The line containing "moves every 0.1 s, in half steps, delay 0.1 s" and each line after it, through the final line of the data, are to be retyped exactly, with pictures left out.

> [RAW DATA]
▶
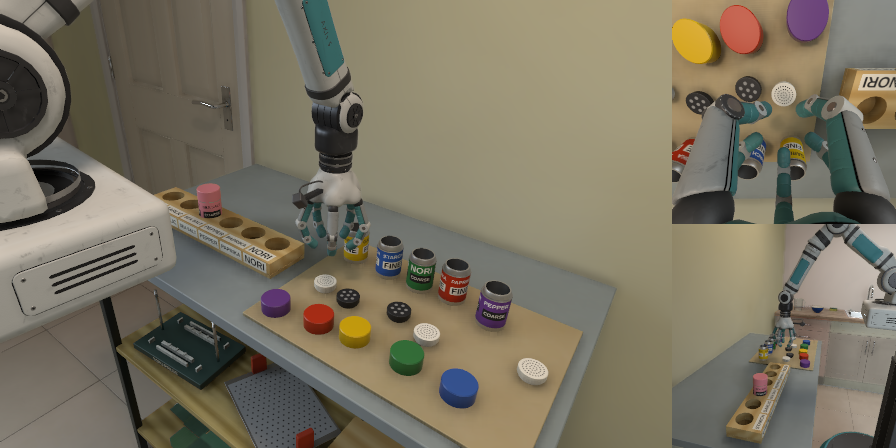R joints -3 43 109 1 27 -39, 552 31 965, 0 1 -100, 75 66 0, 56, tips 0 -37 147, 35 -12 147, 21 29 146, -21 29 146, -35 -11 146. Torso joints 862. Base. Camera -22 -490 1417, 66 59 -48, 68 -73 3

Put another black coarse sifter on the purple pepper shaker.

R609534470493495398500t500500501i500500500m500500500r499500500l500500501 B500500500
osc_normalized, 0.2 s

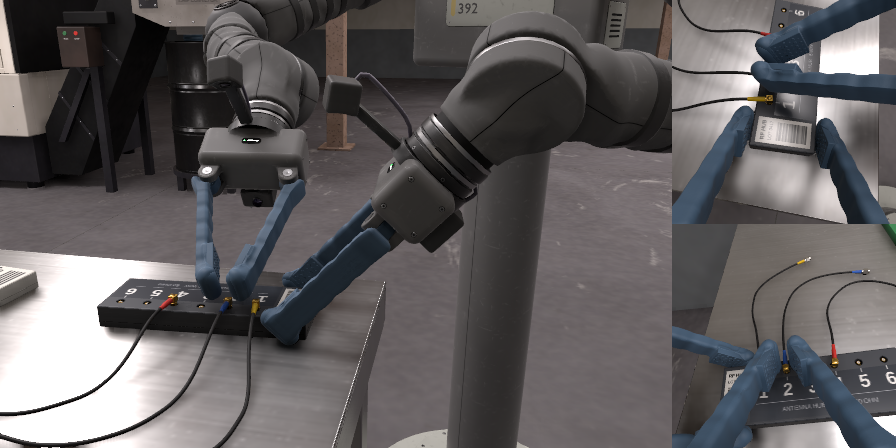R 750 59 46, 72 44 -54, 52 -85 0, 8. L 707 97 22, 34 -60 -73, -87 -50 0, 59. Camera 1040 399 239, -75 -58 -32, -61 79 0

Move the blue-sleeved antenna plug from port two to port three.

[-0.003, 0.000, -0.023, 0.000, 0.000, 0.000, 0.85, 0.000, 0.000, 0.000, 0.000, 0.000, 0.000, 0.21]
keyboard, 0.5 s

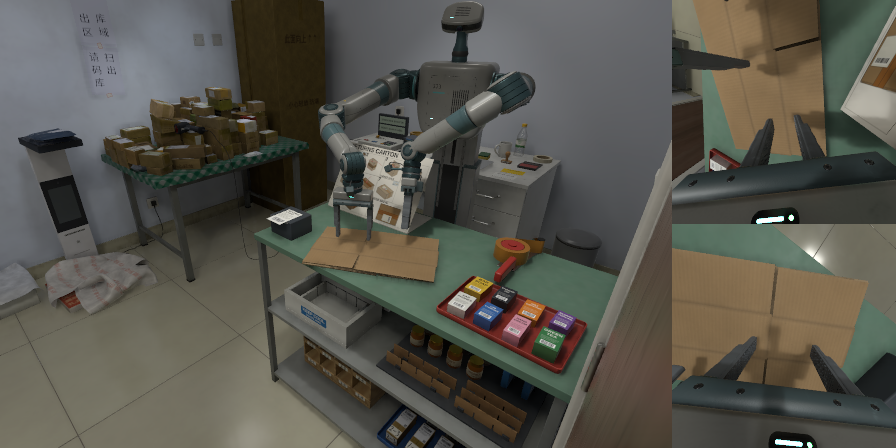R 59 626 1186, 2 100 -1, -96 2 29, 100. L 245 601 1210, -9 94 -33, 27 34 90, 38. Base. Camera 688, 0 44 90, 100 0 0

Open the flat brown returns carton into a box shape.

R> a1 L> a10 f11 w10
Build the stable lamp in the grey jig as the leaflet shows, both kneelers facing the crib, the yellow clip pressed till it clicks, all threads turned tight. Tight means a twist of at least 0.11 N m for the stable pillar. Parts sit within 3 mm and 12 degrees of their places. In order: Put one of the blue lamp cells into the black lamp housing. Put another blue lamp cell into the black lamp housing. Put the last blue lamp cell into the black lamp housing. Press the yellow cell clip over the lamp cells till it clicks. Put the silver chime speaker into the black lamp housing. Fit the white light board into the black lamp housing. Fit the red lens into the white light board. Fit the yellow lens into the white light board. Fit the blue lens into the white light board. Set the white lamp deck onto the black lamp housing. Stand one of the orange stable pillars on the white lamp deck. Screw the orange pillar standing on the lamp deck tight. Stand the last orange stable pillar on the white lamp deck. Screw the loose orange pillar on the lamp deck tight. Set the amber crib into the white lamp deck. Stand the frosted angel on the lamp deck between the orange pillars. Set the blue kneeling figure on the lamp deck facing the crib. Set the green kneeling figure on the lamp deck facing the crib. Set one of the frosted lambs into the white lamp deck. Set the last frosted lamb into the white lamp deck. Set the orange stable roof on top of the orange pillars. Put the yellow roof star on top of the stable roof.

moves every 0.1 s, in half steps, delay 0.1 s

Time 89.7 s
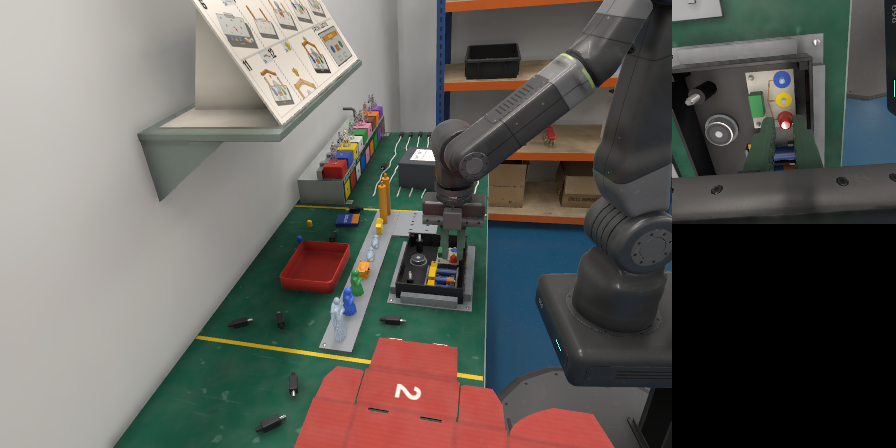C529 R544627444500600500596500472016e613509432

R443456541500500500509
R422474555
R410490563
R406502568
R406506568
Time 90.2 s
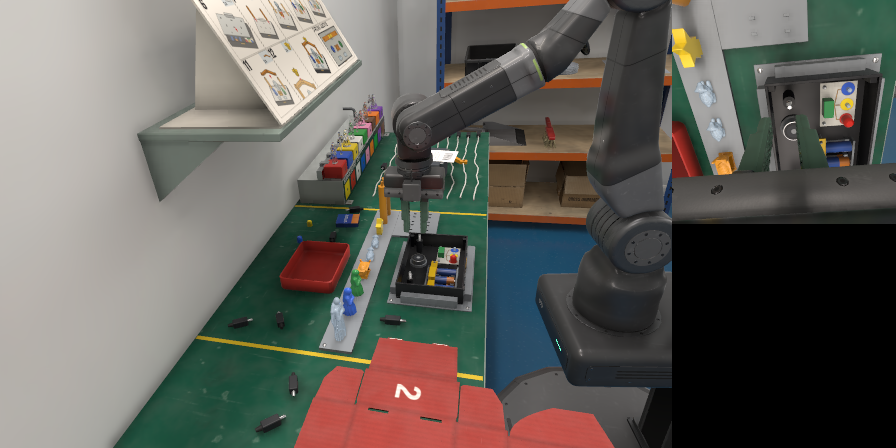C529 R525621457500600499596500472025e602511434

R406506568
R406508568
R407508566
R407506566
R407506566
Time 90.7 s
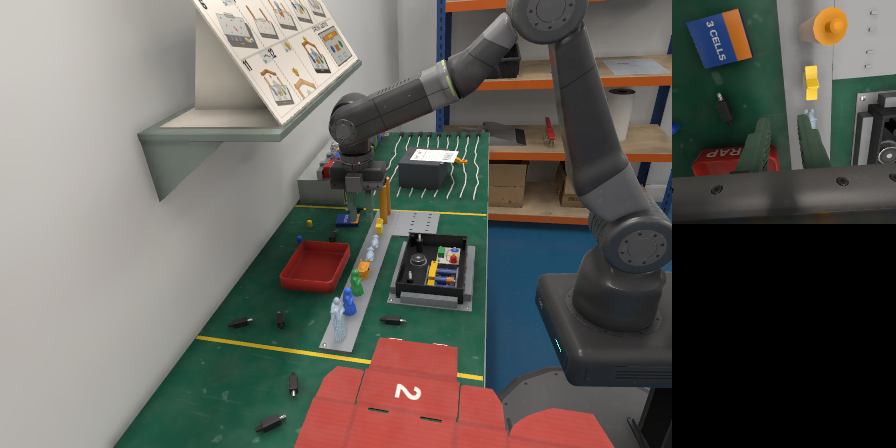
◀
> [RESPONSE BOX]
moves every 0.1 s, in half steps, delay 0.1 s

Time 89.7 s
C529 R544627444500600500596500472016e613509432

R443456541500500500509
R422474555
R410490563
R406502568
R406506568
Time 90.2 s
C529 R525621457500600499596500472025e602511434

R406506568
R406508568
R407508566
R407506566
R407506566
Time 90.7 s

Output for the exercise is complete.